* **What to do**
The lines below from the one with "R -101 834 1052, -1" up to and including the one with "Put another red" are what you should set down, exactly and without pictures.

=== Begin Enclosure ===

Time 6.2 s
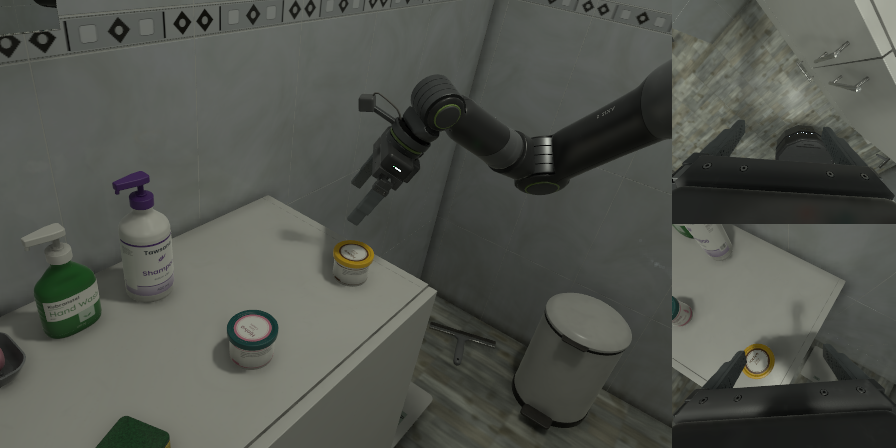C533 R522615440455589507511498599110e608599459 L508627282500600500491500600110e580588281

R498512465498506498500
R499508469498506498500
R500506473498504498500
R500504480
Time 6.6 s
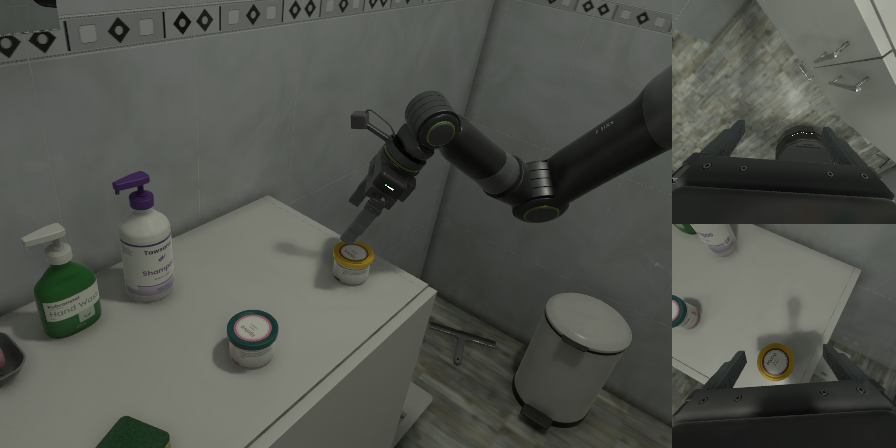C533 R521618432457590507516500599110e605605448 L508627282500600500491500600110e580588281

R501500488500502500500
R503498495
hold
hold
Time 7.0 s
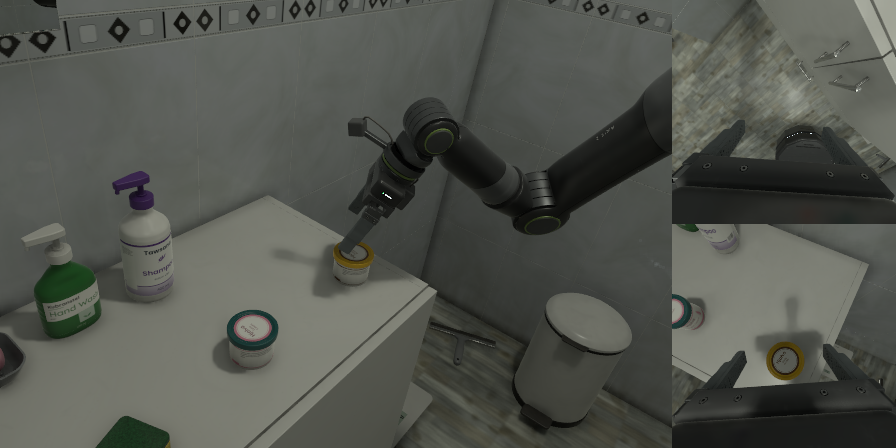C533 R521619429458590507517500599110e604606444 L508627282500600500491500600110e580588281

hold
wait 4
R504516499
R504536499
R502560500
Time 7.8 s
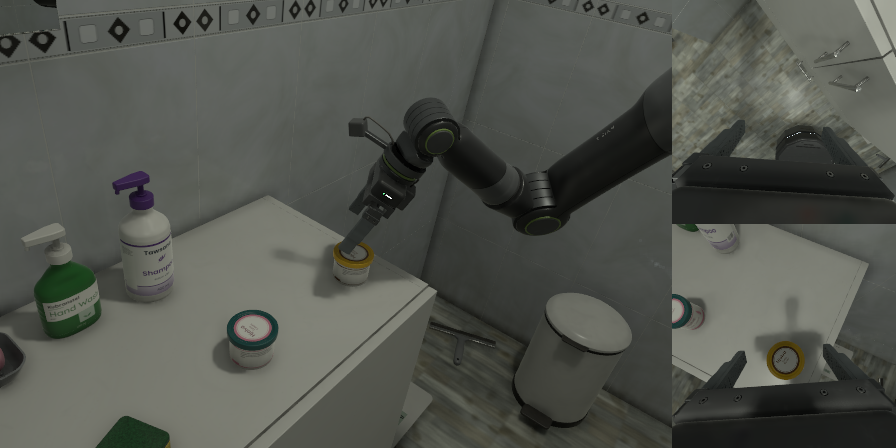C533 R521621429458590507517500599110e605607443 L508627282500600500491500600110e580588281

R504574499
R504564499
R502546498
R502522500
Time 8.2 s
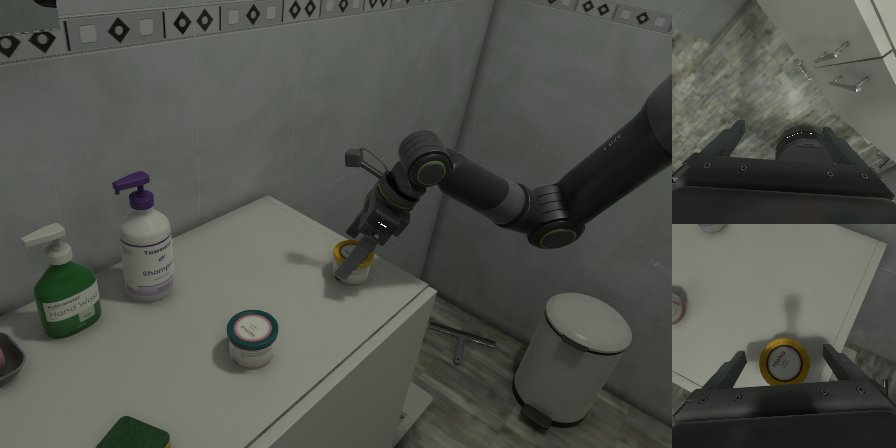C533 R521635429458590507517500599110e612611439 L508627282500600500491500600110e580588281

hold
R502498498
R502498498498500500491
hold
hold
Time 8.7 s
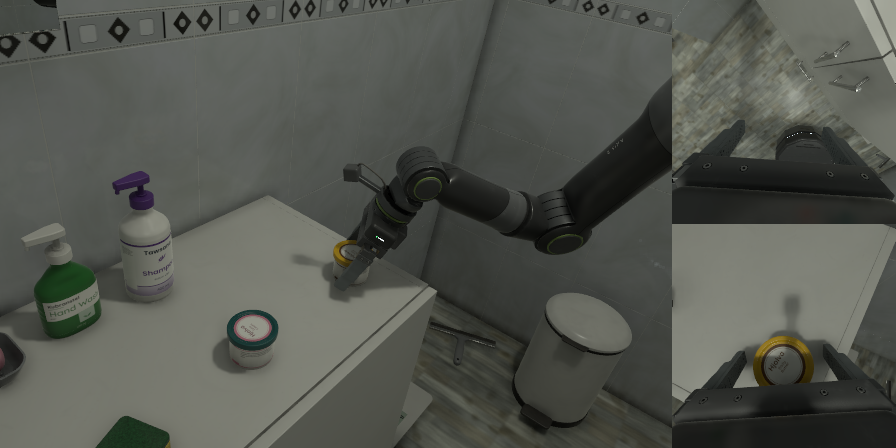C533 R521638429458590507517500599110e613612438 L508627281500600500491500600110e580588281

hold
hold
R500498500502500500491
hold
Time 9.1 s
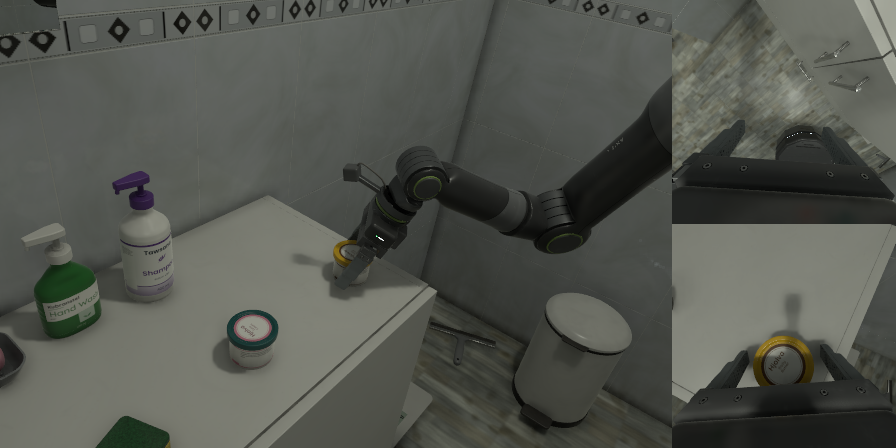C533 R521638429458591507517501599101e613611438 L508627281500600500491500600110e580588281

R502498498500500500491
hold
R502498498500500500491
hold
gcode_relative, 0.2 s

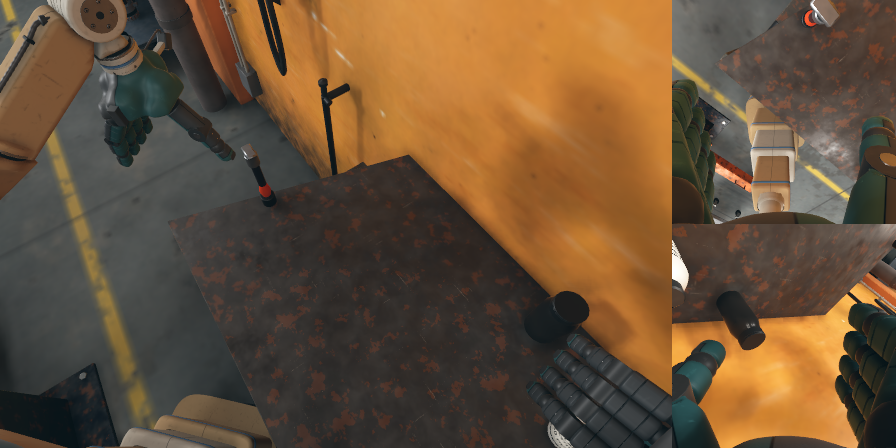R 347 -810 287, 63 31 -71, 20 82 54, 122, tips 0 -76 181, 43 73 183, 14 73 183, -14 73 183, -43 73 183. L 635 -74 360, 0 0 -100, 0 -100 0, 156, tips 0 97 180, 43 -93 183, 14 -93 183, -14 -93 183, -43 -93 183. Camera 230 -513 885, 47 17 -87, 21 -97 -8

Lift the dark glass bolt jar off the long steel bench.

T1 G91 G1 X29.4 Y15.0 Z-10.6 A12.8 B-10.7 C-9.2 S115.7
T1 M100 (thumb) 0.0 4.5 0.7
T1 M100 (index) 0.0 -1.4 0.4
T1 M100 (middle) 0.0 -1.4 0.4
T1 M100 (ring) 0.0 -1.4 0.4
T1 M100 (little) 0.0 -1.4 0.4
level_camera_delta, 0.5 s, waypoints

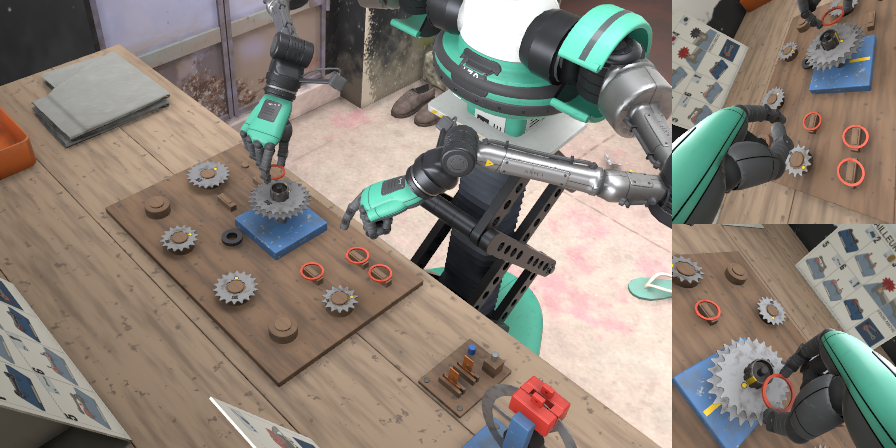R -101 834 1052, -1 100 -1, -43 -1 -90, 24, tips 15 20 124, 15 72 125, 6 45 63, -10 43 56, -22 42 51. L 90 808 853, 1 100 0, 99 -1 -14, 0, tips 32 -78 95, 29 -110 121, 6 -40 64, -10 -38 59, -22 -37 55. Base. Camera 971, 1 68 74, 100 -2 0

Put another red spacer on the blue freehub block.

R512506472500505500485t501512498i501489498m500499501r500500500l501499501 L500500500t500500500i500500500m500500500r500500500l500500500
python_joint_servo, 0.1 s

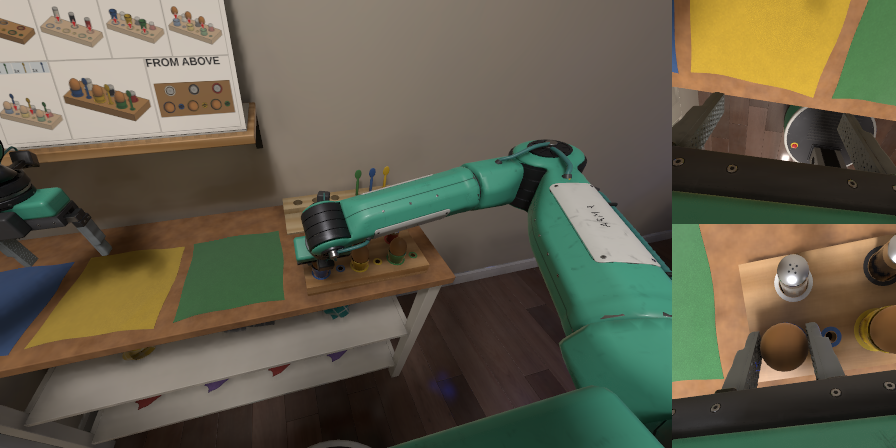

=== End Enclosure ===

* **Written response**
R -101 834 1052, -1 100 -1, -43 -1 -90, 24, tips 15 20 124, 15 72 125, 6 45 63, -10 43 56, -22 42 51. L 90 808 853, 1 100 0, 99 -1 -14, 0, tips 32 -78 95, 29 -110 121, 6 -40 64, -10 -38 59, -22 -37 55. Base. Camera 971, 1 68 74, 100 -2 0

Put another red spacer on the blue freehub block.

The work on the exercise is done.